Books have always been an essential part of my life, well, as far back as I can recall anyway. This goes for my wife Judith too, who devours books so fast I’m surprised she doesn’t get chronic indigestion. Actually, we were busy at it first thing this morning, discussing books that is, over our boiled eggs and toasted rye bread with tahini. She’d heard on the radio that a new study has shown conclusively that reading is an important part of brain development in children. I have no clue exactly when I started reading. My mother always said I took to it like a duck to water and once I’d set off there was absolutely no stopping me. I recall (vaguely) going to London for a family holiday when I was five and Mam said I read everything in sight. Five year olds have no sense of discernment and are blissfully unaware of that awful, sadly yet to come crippler ‘appropriateness’. My parents and big brother, all quite shy in their way, smiled diffidently whenever we ascended or descended tube train escalators, whilst I, without any concept yet of an inner censor and in a voice that really ‘travelled’, read aloud all the advertisments passing-by - “Meet the Kings and Queens of England at Madam Tussauds ... Beefeater Gin ... Sirdar corsets for ladies with a fuller figure” - you get the picture.
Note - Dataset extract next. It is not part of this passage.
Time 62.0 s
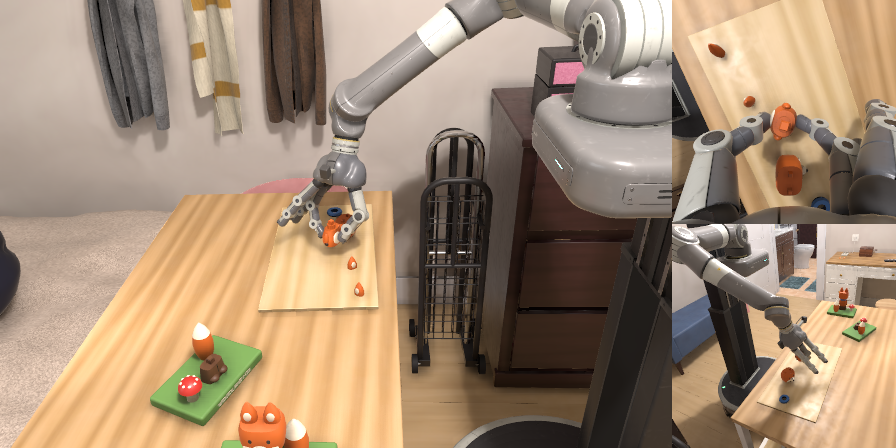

The very first book I actually remember reading by myself, a book that is still one of my all time favourites, is The Wind in the Willows by Kenneth Grahame. It was published in 1908 and the cast of characters first came to life in the bedtime stories Grahame made up for his son Alastair. It is a wonderful children’s tale about a group of anthropomorphised animals who enjoy a series of adventures together along the river bank where they live. It starts with the self-effacing and most beloved Mr Mole being suddenly overtaken by a strange wanderlust one Spring morning:
The Mole had been working very hard all the morning, spring-cleaning his little home. First with brooms, then with dusters; then on ladders and steps and chairs, with a brush and a pail of whitewash; till he had dust in his throat and eyes, and splashes of whitewash all over his black fur, and an aching back and weary arms. Spring was moving in the air above and in the earth below and around him, penetrating even his dark and lowly little house with its spirit of divine discontent and longing. It was small wonder, then, that he suddenly flung down his brush on the floor, said 'Bother!' and 'O blow!' and also 'Hang spring-cleaning!' and bolted out of the house without even waiting to put on his coat. Something up above was calling him imperiously, and he made for the steep little tunnel which answered in his case to the gravelled carriage-drive owned by animals whose residences are nearer to the sun and air. So he scraped and scratched and scrabbled and scrooged and then he scrooged again and scrabbled and scratched and scraped, working busily with his little paws and muttering to himself, 'Up we go! Up we go!' till at last, pop! his snout came out into the sunlight, and he found himself rolling in the warm grass of a great meadow.
I love this book! Ithink the above is one of the most beguiling opening paragraphs I have ever read. It’s probably thirty years since I last read The Wind in the Willows and I have just reminded myself to do so again.